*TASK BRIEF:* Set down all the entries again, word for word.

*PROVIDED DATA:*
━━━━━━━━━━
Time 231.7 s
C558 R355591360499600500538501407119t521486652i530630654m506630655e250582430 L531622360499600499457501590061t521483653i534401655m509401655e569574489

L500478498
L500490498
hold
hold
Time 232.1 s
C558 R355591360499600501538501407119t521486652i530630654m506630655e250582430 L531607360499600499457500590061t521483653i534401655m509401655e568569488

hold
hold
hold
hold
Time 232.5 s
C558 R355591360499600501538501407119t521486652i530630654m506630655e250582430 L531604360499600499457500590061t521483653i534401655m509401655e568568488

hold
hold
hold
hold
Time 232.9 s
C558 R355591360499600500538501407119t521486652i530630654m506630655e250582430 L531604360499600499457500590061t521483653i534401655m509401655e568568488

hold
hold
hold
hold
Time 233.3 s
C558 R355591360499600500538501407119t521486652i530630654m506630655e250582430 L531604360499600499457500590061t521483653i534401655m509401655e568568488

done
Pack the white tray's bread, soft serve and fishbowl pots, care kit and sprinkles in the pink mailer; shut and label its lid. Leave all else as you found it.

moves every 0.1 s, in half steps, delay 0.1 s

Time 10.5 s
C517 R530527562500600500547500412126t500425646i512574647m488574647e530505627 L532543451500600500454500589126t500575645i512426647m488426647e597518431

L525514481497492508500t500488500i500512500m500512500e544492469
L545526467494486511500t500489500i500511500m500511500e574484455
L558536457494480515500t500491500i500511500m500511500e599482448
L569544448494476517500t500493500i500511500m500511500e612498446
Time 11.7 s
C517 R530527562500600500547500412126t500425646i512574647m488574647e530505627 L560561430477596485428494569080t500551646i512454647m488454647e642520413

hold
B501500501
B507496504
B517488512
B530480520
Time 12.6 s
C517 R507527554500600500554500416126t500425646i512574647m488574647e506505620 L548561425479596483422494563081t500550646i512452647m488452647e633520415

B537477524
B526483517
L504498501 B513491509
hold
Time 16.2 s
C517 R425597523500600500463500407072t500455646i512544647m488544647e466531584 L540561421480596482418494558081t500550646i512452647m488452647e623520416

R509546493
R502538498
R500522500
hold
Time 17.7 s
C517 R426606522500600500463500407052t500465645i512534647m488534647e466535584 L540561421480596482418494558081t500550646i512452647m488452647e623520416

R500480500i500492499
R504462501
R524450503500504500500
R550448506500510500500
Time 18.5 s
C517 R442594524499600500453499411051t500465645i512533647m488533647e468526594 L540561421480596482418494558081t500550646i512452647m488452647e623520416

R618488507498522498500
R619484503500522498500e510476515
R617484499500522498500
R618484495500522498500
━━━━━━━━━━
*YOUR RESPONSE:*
Time 231.7 s
C558 R355591360499600500538501407119t521486652i530630654m506630655e250582430 L531622360499600499457501590061t521483653i534401655m509401655e569574489

L500478498
L500490498
hold
hold
Time 232.1 s
C558 R355591360499600501538501407119t521486652i530630654m506630655e250582430 L531607360499600499457500590061t521483653i534401655m509401655e568569488

hold
hold
hold
hold
Time 232.5 s
C558 R355591360499600501538501407119t521486652i530630654m506630655e250582430 L531604360499600499457500590061t521483653i534401655m509401655e568568488

hold
hold
hold
hold
Time 232.9 s
C558 R355591360499600500538501407119t521486652i530630654m506630655e250582430 L531604360499600499457500590061t521483653i534401655m509401655e568568488

hold
hold
hold
hold
Time 233.3 s
C558 R355591360499600500538501407119t521486652i530630654m506630655e250582430 L531604360499600499457500590061t521483653i534401655m509401655e568568488

done
Pack the white tray's bread, soft serve and fishbowl pots, care kit and sprinkles in the pink mailer; shut and label its lid. Leave all else as you found it.

moves every 0.1 s, in half steps, delay 0.1 s

Time 10.5 s
C517 R530527562500600500547500412126t500425646i512574647m488574647e530505627 L532543451500600500454500589126t500575645i512426647m488426647e597518431

L525514481497492508500t500488500i500512500m500512500e544492469
L545526467494486511500t500489500i500511500m500511500e574484455
L558536457494480515500t500491500i500511500m500511500e599482448
L569544448494476517500t500493500i500511500m500511500e612498446
Time 11.7 s
C517 R530527562500600500547500412126t500425646i512574647m488574647e530505627 L560561430477596485428494569080t500551646i512454647m488454647e642520413

hold
B501500501
B507496504
B517488512
B530480520
Time 12.6 s
C517 R507527554500600500554500416126t500425646i512574647m488574647e506505620 L548561425479596483422494563081t500550646i512452647m488452647e633520415

B537477524
B526483517
L504498501 B513491509
hold
Time 16.2 s
C517 R425597523500600500463500407072t500455646i512544647m488544647e466531584 L540561421480596482418494558081t500550646i512452647m488452647e623520416

R509546493
R502538498
R500522500
hold
Time 17.7 s
C517 R426606522500600500463500407052t500465645i512534647m488534647e466535584 L540561421480596482418494558081t500550646i512452647m488452647e623520416

R500480500i500492499
R504462501
R524450503500504500500
R550448506500510500500
Time 18.5 s
C517 R442594524499600500453499411051t500465645i512533647m488533647e468526594 L540561421480596482418494558081t500550646i512452647m488452647e623520416

R618488507498522498500
R619484503500522498500e510476515
R617484499500522498500
R618484495500522498500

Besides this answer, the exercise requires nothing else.